As a planar two-dimensional metamaterial, metasurfaces are composed of subwavelength scale nanostructural units, which are ultra-thin, easy to manufacture and easy to integrate. Metasurfaces have been changing, essentially, the fundamentals and techniques of light field manipulations owing to their ability to control the amplitude, phase and polarization of the field simultaneously. At present, various metallic and dielectric metasurfaces have been designed to implement multifunctional planar optical devices, such as metalens [14,15], vortex beam converter [16] and polarization conversion devices [17,18]. Some subtle metasurfaces have been proposed to construct nanoscale topological light fields [19,20], and a metasurface that consists of rectangular gold nanorods was proposed to realize holographic reconstruction of vortex knots and links [21,22]. Guo et al. proposed and experimentally demonstrated a full-dielectric metasurface that can construct vortex knots and links at the nanoscale. The two different topological configurations can be switched by changing the polarization state of the incident light [23]. The ability of metasurfaces to change the polarization of incident light has significant advantages in constructing polarization-switchable topological configuration. In recent years, composite metasurfaces have been designed to manipulate multiple light fields independently to generate vector light fields.

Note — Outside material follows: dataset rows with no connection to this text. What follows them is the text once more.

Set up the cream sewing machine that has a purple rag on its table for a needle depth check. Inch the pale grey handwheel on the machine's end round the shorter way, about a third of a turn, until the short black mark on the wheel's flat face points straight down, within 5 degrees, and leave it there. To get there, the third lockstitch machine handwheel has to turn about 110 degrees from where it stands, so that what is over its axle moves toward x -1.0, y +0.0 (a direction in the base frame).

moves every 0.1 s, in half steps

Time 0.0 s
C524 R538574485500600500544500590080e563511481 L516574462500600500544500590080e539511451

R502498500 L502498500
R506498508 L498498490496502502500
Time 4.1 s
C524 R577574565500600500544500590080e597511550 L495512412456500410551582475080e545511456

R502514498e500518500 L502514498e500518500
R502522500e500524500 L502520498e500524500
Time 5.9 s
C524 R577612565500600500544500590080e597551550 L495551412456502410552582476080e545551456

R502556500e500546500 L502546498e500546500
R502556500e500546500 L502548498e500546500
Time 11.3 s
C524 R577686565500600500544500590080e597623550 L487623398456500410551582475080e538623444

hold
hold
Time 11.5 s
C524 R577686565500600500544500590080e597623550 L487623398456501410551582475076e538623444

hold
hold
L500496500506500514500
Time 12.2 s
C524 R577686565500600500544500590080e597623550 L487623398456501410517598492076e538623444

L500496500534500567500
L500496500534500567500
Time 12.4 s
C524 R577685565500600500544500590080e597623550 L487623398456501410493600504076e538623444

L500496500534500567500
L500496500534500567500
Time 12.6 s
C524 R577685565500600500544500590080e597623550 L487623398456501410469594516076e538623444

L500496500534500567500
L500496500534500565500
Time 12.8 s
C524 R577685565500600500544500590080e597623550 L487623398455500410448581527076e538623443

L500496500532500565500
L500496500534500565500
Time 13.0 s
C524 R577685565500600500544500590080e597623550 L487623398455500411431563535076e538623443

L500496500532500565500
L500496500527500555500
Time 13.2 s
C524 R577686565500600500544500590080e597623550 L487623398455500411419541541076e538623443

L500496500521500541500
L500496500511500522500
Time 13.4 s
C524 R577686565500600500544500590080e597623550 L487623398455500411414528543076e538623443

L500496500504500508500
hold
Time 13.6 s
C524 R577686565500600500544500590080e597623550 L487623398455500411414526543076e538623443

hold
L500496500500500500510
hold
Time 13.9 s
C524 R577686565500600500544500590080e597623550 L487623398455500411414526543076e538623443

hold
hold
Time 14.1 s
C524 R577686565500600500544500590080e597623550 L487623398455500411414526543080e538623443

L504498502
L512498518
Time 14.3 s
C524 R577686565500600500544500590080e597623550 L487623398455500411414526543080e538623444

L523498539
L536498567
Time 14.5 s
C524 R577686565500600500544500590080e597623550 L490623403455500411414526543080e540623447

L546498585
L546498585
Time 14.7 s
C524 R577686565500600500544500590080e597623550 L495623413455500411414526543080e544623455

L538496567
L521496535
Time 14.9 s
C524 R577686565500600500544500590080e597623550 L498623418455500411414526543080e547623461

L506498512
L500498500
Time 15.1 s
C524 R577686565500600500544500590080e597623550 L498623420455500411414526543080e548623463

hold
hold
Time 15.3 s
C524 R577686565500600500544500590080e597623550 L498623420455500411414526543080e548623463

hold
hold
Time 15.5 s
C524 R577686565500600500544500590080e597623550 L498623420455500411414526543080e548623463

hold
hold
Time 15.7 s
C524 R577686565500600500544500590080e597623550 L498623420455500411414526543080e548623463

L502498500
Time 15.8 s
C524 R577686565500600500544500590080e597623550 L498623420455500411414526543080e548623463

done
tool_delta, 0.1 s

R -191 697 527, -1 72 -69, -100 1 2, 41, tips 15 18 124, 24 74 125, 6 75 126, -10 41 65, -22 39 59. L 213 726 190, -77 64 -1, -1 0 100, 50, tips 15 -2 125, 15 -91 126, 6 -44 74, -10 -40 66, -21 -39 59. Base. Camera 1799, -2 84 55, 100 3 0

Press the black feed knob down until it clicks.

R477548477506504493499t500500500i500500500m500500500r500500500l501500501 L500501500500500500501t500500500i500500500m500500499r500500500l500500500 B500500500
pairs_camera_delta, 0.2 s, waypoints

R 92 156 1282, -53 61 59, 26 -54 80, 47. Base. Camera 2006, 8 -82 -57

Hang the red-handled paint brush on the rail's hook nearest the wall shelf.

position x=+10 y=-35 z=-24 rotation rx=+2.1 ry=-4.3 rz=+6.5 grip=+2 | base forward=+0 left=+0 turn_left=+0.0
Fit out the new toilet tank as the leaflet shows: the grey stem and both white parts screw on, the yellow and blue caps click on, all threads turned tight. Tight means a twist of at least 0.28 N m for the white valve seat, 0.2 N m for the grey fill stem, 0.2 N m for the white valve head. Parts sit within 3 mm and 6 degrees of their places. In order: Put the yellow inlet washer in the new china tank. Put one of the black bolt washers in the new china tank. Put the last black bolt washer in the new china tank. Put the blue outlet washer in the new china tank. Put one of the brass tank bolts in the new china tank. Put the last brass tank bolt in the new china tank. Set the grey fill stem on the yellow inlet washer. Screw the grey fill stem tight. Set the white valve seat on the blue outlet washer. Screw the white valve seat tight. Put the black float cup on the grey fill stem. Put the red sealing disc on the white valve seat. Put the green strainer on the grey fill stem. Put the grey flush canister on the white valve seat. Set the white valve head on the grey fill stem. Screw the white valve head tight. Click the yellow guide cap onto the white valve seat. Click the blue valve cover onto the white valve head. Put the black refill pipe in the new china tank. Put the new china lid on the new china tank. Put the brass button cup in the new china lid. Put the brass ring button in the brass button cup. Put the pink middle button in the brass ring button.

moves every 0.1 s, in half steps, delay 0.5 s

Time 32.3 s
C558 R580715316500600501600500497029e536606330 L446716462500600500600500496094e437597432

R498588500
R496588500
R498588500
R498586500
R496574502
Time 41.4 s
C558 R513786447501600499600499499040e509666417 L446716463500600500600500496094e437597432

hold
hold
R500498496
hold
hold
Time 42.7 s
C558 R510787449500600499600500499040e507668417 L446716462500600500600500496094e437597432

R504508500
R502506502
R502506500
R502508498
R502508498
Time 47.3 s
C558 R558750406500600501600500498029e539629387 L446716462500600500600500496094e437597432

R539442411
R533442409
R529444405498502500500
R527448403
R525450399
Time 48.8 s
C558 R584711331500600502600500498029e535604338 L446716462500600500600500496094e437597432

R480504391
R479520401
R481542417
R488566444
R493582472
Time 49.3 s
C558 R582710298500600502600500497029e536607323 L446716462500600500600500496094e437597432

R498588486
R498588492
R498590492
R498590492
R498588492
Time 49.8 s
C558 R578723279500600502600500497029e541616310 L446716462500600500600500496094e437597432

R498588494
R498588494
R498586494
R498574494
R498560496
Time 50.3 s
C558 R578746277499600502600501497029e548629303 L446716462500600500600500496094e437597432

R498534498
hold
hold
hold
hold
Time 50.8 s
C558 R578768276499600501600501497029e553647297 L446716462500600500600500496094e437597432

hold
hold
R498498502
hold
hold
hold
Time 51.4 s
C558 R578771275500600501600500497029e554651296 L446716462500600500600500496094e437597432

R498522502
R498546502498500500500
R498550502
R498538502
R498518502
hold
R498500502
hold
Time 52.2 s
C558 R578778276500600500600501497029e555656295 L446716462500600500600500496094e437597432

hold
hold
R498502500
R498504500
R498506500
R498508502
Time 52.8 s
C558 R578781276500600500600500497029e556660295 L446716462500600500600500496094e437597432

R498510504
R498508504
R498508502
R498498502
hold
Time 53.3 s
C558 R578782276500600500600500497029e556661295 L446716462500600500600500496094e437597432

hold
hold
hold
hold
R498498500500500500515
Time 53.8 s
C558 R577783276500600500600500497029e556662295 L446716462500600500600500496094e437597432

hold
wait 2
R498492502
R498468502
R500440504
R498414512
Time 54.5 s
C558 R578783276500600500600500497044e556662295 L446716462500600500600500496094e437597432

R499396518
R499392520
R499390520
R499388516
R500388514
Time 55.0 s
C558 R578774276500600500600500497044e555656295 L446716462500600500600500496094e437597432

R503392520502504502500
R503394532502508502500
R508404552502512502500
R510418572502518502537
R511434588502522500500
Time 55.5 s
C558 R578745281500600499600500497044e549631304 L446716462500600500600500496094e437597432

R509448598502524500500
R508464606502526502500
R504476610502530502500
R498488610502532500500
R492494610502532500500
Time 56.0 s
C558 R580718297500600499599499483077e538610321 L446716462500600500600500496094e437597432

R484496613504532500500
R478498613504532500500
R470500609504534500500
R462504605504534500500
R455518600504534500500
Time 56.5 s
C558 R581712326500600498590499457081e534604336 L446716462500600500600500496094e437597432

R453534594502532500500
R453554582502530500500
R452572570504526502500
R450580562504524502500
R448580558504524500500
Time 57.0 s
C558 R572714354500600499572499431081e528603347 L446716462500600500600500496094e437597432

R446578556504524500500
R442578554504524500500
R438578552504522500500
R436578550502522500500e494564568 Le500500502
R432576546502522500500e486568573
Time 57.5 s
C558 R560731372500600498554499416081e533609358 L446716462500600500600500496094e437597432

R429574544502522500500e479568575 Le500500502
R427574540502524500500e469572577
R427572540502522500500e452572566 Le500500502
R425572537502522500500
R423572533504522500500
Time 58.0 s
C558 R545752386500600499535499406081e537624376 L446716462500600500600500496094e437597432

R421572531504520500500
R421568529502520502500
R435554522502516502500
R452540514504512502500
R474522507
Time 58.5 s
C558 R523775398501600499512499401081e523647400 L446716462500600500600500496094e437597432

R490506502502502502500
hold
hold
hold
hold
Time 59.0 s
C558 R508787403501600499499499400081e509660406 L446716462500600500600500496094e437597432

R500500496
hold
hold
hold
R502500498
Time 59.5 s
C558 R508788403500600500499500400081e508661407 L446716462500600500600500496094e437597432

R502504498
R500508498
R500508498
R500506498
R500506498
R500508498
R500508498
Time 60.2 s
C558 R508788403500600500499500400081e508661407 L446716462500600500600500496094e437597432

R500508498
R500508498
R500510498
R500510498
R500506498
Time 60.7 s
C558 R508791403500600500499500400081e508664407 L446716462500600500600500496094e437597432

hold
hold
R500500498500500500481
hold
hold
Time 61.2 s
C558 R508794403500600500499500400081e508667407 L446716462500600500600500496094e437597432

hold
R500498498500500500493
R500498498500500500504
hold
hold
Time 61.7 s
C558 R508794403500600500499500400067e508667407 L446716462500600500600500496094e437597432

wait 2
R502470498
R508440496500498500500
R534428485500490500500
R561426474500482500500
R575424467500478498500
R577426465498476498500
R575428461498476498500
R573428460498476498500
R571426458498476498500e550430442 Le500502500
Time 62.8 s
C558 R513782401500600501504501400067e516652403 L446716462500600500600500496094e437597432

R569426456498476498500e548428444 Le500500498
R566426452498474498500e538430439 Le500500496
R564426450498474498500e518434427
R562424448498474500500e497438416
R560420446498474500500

In this paper, we designed a spatially multiplexing metasurface to generate focused trefoil and cinquefoil vector fields with arbitrary polarization states. By controlling the geometric phases with the varied orientations of the multiplexing slits in the metasurface, the multiplexed wave fields contained in the output field were independently manipulated. The focused vector fields were produced by superposing two CP beams of opposite helicity with different topological charges. Intuitively, the trefoil vector field was achieved by superposing the vortex beams of right circular polarization (RCP) with topological charge l_A = 1 and left circular polarization (LCP) with l_B = 2, and the cinquefoil vector field by superposing the vortex beams of RCP with l_A = 3 and LCP with l_B = 2. By simply changing signs of the topological charges l_A and l_B, superpositions produce the corresponding trefoil and cinquefoil π-vector fields, respectively. Based on the above principles, spatially multiplexing metasurfaces etched on gold films were designed under linearly polarized (LP) illumination containing equal LCP and RCP light. The metasurfaces were consisted of two sets of periodical nanoslits arranged alternately in the y-direction; the two sets of nanoslits had independent geometric phase distributions, one of the sets had the geometric spiral phase and metalens phase to produce and focus vortex of RCP, and the other set had the geometric spiral phase and metalens phase to produce and focus vortex of LCP. By designing the orientation distributions of the two slit sets in a metasurface based on the desired topological charges l_A and l_B for the multiplexed fields, the trefoil and cinquefoil vector fields were obtained by superposing multiplexed vortex fields with the spatially multiplexing metasurfaces. The results and generation methods are of great significance for exploring novel topological properties of light fields and for broadening the applications of the topological light fields.

2. Materials and Methods

The schematic diagram of the spatially multiplexing of metasurface to generate converged trefoil and cinquefoil vector field is shown in Figure 1a. The metasurface consisted of two sets of nanoslits, i.e., nanoslit set A and set B, which produced two CP vortices |R, l_A> = e^ilAθ’ |R > and |L, l_B> = e^−ilBθ’ |L > with topological charges l_A and l_B, respectively, where |R > = [1 − i]^T and |L > = [1 i]^T were Jones vectors of the RCP and LCP, and θ’ was the azimuth angle. The two sets of nanoslits A and B were arranged alternatively in the y-direction, and for a single set of slits, the spacings of adjacent slits in the x-direction and y-direction were D and 2D, respectively. The combination of the two sets of nanoslits forms the spatially multiplexing metasurface with a slit-to-slit spacing D in both the x-and y-directions. Owing to the fact that the converged vortex beams of RCP (or LCP) can be generated by the set of nanoslits A (or B), under the illumination of LCP (or RCP), the metasurface can independently manipulate the two eigenstates of vortices |R, l_A> and |L, l_B>, under LP incident light which contains LCP and RCP components. Figure 1b shows a magnified view of a single nanoslit, which was designed in an Au film with a thickness of H = 200 nm on glass substrate. The length and width of each nanoslit were 250 nm and 80 nm, respectively. The orientation angle of the longer side of the slit is φ with respect to x-axis.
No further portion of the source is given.